The action between ‘being’ and ‘having to be’
Interpretation is a dynamic phenomenon . To suggest it is the same etymology ( inter-, indicative of a position of mediation, and praes , implying a positive action) which identifies in the interpreter a subject stretched between three temporal scans: the past as a moment of position of the norm; the future as a reference parameter for the logic of the reasoning followed, which must be proposed as a valid comparison for subsequent interpretations; the present as a social, economic and political context, a place for relationships that color the attributions of meaning made by the interpreter with meaning.

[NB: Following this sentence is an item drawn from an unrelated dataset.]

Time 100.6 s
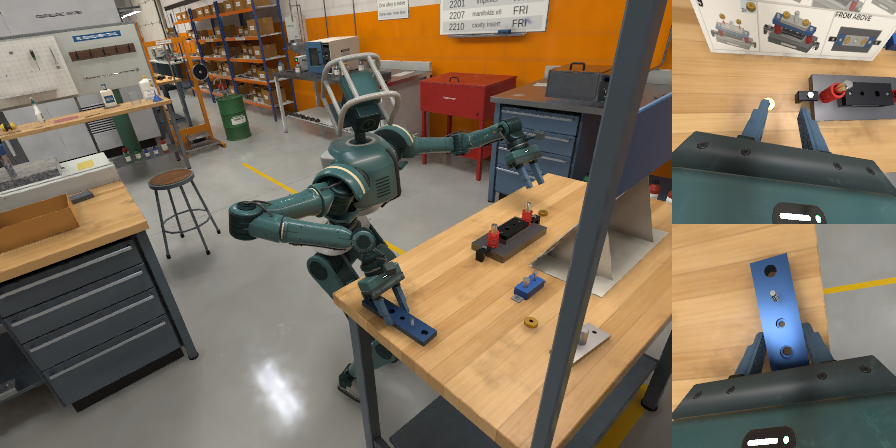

What does it mean that interpretation dominates the law? What consequences derive from the observation that the interpretation and application of the law are intimately linked operations? The dynamism of interpretation is reflected in the essentially practical purposes that inspire it, in the existence of concrete cases to be regulated and which require specific action. The science of law, understood as applied knowledge that resolves conflicts, sees controversy as its source of production and a primary sphere of intervention of interpretation: precisely where interpretative doubts arise, spaces are opened for a new vision of the world . The conception of interpretation as actio duplexit allows to overcome the dualism between norm and fact and to underline the eminently practical value of social law-practice.
Interpretation can be defined as intellectual activity and the “act of creative will” (Gustavo Zagrebelsky, Right to the mirror ) which associates linguistic expressions – signifiers – with a meaning, a meaning inevitably dropped into a specific social context. The latter, like law, understood as a social practice aimed at solving problems, thrives on relationships that time changes constantly, opening horizons that in today’s multicultural societies are colored by experiences that are sometimes very different in places and times, even if extremely next.
Often it has been possible to find the recurrence of expressions such as ‘end of the state’ or even ‘end of history’. They seem emblematic expressions of a crisis that envelops the fundamental juridical institution, the only one capable of allowing the Hegelian spirit to truly show itself as the “Spirit of the time”, directly undermining the foundations of the key instrument that allows its creation in the world: law and its sources (Paolo Grossi, Return to law ).
Faced with what Paolo Grossi defines as the “conceptual shock of a real theoretical and practical earthquake” that has affected entire sectors of the legal system, with the parallel and consequent expansion of the role of the judge, in the face of the inability of today’s legislator to respond promptly to the needs of a world in constant evolution, judicial interpretation has rediscovered and reaffirmed its centrality with greater force, drawing new life blood from the demands of justice that are increasingly urgently addressed to law.
In the dominant legal discourse it is argued that interpretation dominates the law , since unlike natural laws, which are knowable, legal norms can only be re-known (Claudius Ewald Messner, Orientations of law ). The practical-dynamic value of law, which the expression just cited underlines, consists properly in the inseparable link between application and interpretation, with the awareness that “discretion corresponds to a certain degree of creativity” (Zagrebelsky): the classical theory of interpretation it can now be considered outdated. However, here arises the need for a methodical control of the interpreter’s activity, in order to limit his exuberant activity.
For Foucault, it is the author of the text who is the guarantor of the unity of meaning attributable to it, as its origin and its discursive center. And, in effect, “the interpreter is bound to the text, but is also burdened by another constraint, which comes to him from the recipients of the message: he must be understandable, indeed, convincing. This means having to ‘take into account’ the cultural context in which the reception takes place “(Zagrebelsky), in a trilateral relationship both from the spatial point of view – between the interpreted text, interpreter and recipient of the interpretation -, as well as temporal – in the dialogue between a present which is the single concrete case, between a past which is the norm and between a future which will welcome interpretation.actio simplex which sees the judge committed to operate on the rules “making them descend” on the facts (Rodolfo Sacco, L’interpretation, ), when “the principles, on the contrary, claim to be interpreted, due to their indeterminacy and elasticity” (Grossi ).
However, it would not be possible to grasp the intrinsically dynamic nature of the interpretative process if one did not overcome the stalemate of a similar logical-legalistic and positivistic approach, reducing the entire activity of the judge to a mere deductive syllogism, condemned by Hume’s law to impotence before the ‘incommunicability between the two worlds of being (the facts) and that of having to be (the norms), if not reaching the acceptance of a broader vision, crystallized in an actio duplex . With it it is possible to arrive at an interpretation that can be said to be ‘successful’ and at the recognition of a norm that is adequate both for the law and for the concrete case or for ” human facts ” , understandable “according to categories of meaning and value “(Zagrebelsky) .
These categories constitute the ‘horizon of expectations’ ( Erwartungshorizont ), essential for a decision to be defined as correct and in accordance with the dictates of law, justice and rationality. Even in the crisis of post-modern society , it is still the Constitution, “set of values capable of constituting , that is , of establishing and at the same time stabilizing, a juridical experience” (Grossi) that offers the common and founding values of a society and to embody the spirit of an action that tries to cancel as much as possible the distance between being and having to be.